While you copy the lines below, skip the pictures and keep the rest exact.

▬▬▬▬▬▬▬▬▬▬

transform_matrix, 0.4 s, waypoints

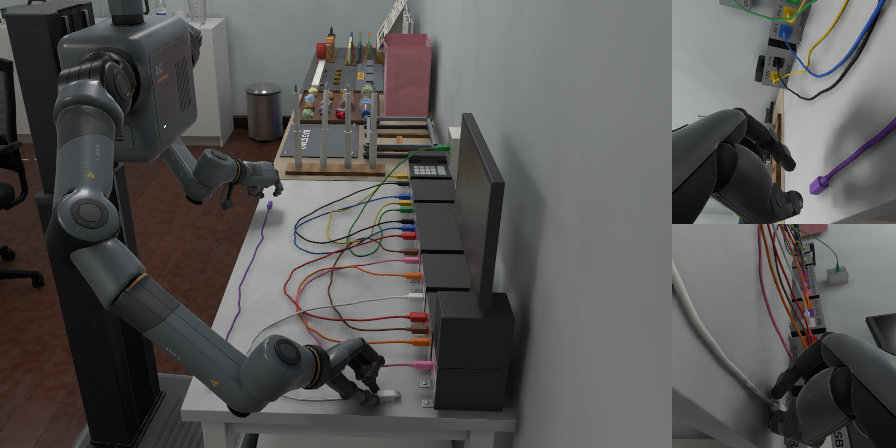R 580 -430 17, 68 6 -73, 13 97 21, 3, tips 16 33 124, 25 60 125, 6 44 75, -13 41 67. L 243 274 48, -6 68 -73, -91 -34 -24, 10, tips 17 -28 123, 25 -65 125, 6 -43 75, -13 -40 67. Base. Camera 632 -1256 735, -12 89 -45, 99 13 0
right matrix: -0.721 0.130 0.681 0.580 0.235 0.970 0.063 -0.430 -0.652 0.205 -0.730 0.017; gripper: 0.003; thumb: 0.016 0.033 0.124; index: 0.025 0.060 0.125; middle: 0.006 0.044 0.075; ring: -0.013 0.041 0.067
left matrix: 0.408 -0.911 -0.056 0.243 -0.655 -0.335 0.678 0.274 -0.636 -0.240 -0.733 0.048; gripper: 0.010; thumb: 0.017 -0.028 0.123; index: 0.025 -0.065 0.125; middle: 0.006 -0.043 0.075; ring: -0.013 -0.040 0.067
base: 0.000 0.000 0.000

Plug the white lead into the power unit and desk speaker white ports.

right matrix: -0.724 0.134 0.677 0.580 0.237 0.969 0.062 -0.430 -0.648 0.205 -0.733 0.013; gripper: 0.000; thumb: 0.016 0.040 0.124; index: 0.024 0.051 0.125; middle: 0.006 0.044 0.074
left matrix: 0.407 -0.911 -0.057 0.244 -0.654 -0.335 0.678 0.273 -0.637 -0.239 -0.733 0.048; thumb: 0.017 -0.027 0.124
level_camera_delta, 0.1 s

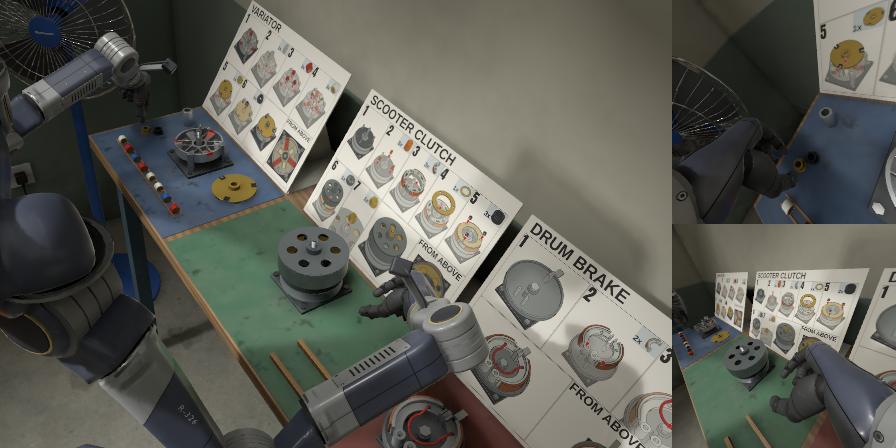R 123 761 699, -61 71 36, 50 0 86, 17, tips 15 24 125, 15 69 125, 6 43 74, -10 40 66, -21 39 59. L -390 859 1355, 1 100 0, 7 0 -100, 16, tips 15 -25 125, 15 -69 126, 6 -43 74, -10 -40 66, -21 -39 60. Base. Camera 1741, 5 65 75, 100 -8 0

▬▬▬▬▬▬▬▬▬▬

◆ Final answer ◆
transform_matrix, 0.4 s, waypoints

R 580 -430 17, 68 6 -73, 13 97 21, 3, tips 16 33 124, 25 60 125, 6 44 75, -13 41 67. L 243 274 48, -6 68 -73, -91 -34 -24, 10, tips 17 -28 123, 25 -65 125, 6 -43 75, -13 -40 67. Base. Camera 632 -1256 735, -12 89 -45, 99 13 0
right matrix: -0.721 0.130 0.681 0.580 0.235 0.970 0.063 -0.430 -0.652 0.205 -0.730 0.017; gripper: 0.003; thumb: 0.016 0.033 0.124; index: 0.025 0.060 0.125; middle: 0.006 0.044 0.075; ring: -0.013 0.041 0.067
left matrix: 0.408 -0.911 -0.056 0.243 -0.655 -0.335 0.678 0.274 -0.636 -0.240 -0.733 0.048; gripper: 0.010; thumb: 0.017 -0.028 0.123; index: 0.025 -0.065 0.125; middle: 0.006 -0.043 0.075; ring: -0.013 -0.040 0.067
base: 0.000 0.000 0.000

Plug the white lead into the power unit and desk speaker white ports.

right matrix: -0.724 0.134 0.677 0.580 0.237 0.969 0.062 -0.430 -0.648 0.205 -0.733 0.013; gripper: 0.000; thumb: 0.016 0.040 0.124; index: 0.024 0.051 0.125; middle: 0.006 0.044 0.074
left matrix: 0.407 -0.911 -0.057 0.244 -0.654 -0.335 0.678 0.273 -0.637 -0.239 -0.733 0.048; thumb: 0.017 -0.027 0.124
level_camera_delta, 0.1 s

R 123 761 699, -61 71 36, 50 0 86, 17, tips 15 24 125, 15 69 125, 6 43 74, -10 40 66, -21 39 59. L -390 859 1355, 1 100 0, 7 0 -100, 16, tips 15 -25 125, 15 -69 126, 6 -43 74, -10 -40 66, -21 -39 60. Base. Camera 1741, 5 65 75, 100 -8 0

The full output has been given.